Maya pensó en cómo había proyectado ese mantra durante años, cada vez que pintaba su pieza en un muro, en un anhelo de dejar una huella en este mundo. —Eso mismo escuché en infinidad de ocasiones de mis padres, y ellos de sus padres, y así sucesivamente —dijo.

William asintió y miró al frente. Parecía que buscaba algo más allá de las casas, pero sin prisa, con la tranquilidad de la eternidad.

—¿Qué os pasó a Yanabe y a ti?

Un ligero temblor sacudió la ciudad. Él se había puesto rojo de ira. —Ella nos mató.

—¿Ella, tu madre?

Él asintió. Maya recordó el temblor de tierra a su llegada; le dio un abrazo, a lo que el muchacho se puso a llorar sobre el hombro de la mujer. Estuvieron así en silencio un rato, y él cada vez parecía más calmado. La tierra siguió su progresión y detuvo su vibración. Él continuó hablando desde el hombro de Maya:

—Podíamos haberlos vencido, no eran muchos. Pero su inacción y su miedo hizo que los tuyos murieran bajo las lanzas cheroquis.

Maya frunció el ceño. Ni el libro de Ezequiel ni sus notas hacían referencia alguna a la llegada de un grupo de la tribu catawba al asentamiento, ni aún menos a aquella relación entre William y Yanabe, pero sí que recordaba que en su familia siempre se habían contado las historias de las batallas en las que estuvieron inmersos con las demás tribus alrededor del siglo XVII, casi siempre debido a su apoyo a los colonos. Supuso que William se refería a alguna de esas trifulcas.

—Y respecto a mí… Spearfinger me engañó.

William se había apartado y miraba a Maya con los ojos enrojecidos. Ella se llevó las manos a las sienes; se sentía enferma y cada vez estaba más confundida.

—¿Por qué nos hace esto tu madre? —acertó a preguntar.

William dejó escapar una estridente carcajada. Entonces, dio media vuelta y empezó a caminar hacia el lugar que había estado oteando en el horizonte. —No lo has entendido todavía, ¿verdad? Ven, sígueme y te mostraré algo.

Maya se apresuró tras él. Caminaron durante un buen rato hasta que cruzaron los límites de la ciudad por el oeste, entonces William tomó un sendero hacia el sur que, al final, desembocaba en un claro del bosque. Estaba cubierto por violetas, y estas subían por una pared rocosa alrededor de la entrada a una gruta. William penetró sin mediar palabra, pero Maya se detuvo unos instantes a procesar aquella imagen: no necesitó demasiado tiempo porque, sin ninguna duda, el lugar recordaba a un pubis, y la gruta, una vagina que se perdía en las entrañas de la tierra. «El hogar de una Diosa Madre», pensó la mujer.

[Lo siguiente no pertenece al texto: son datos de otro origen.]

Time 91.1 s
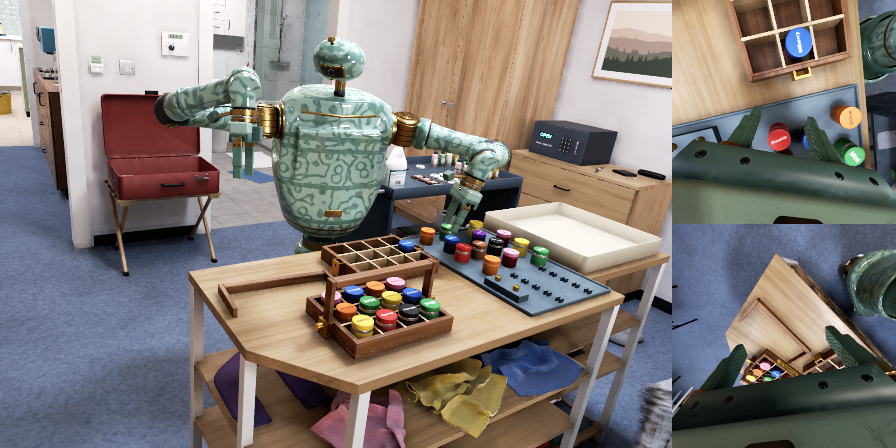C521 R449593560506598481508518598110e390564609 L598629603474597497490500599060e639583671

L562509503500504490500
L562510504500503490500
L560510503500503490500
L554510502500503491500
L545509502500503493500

Recorrieron durante unos minutos aquel túnel hasta que llegaron a una cueva mucho más amplia. William detuvo su marcha justo en la entrada al útero y miraba fijamente hacia el interior. Maya siguió sus ojos y se quedó helada al descubrir un esqueleto a los pies de unas piedras. No era de un adulto, pero tampoco era un niño. Aunque sus sospechas estaban más que fundadas, le preguntó directamente:

—William, ¿eres tú?

Él asintió sin apartar la mirada del cuerpo que antaño había ocupado durante el breve periodo de dieciséis años. Maya se acercó a tratar de descifrar lo que allí había ocurrido. Camuflada entre las costillas había una roca puntiaguda manchada con algo oscuro y reseco. Las tres piedras debajo de las que yacía el cuerpo de William estaban igual, pero se podían distinguir dos tonos distintos de oscuridad: todo parecía sangre reseca durante siglos, pero una parecía mucho más antigua. Además, había una estrella de ocho puntas grabada. «Un altar», pensó Maya. «Y varios sacrificios, uno tras otro, siempre alrededor de aquella avara diosa».

—¿Por qué lo hiciste?

—Ella me engañó. Spearfinger se hizo pasar por Yanabe clamando venganza. Pedía algo a cambio.

—¿Qué te ofreció por tu vida, cuál fue tu sueño?

—El único que tenía una vez muerto Yanabe. Que sufrieran lo que habían construido. ¿No querían aislarse? Pues eso hice; tan poco a poco, durante más de trescientos años, que apenas se dieron cuenta. Cada vez tenían menos ganas de salir de la ciudad, cada vez les importaba menos que la televisión echara lo mismo año tras año, cada vez vivían más en su propia burbuja y menos en el mundo. Hasta ahora, en tu época, en tu mundo, que ya no existen para nadie. Una ciudad invisible, un nombre en el mapa. Las almas de aquí dentro, confinadas para siempre y condenadas a no existir más que dentro de esta maldita ciudad. Sin embargo, ellos no tenían más culpa que esa. La verdadera culpable fue ella, Tábata. A ella le guardé lo peor, que recogiera la tempestad que había sembrado.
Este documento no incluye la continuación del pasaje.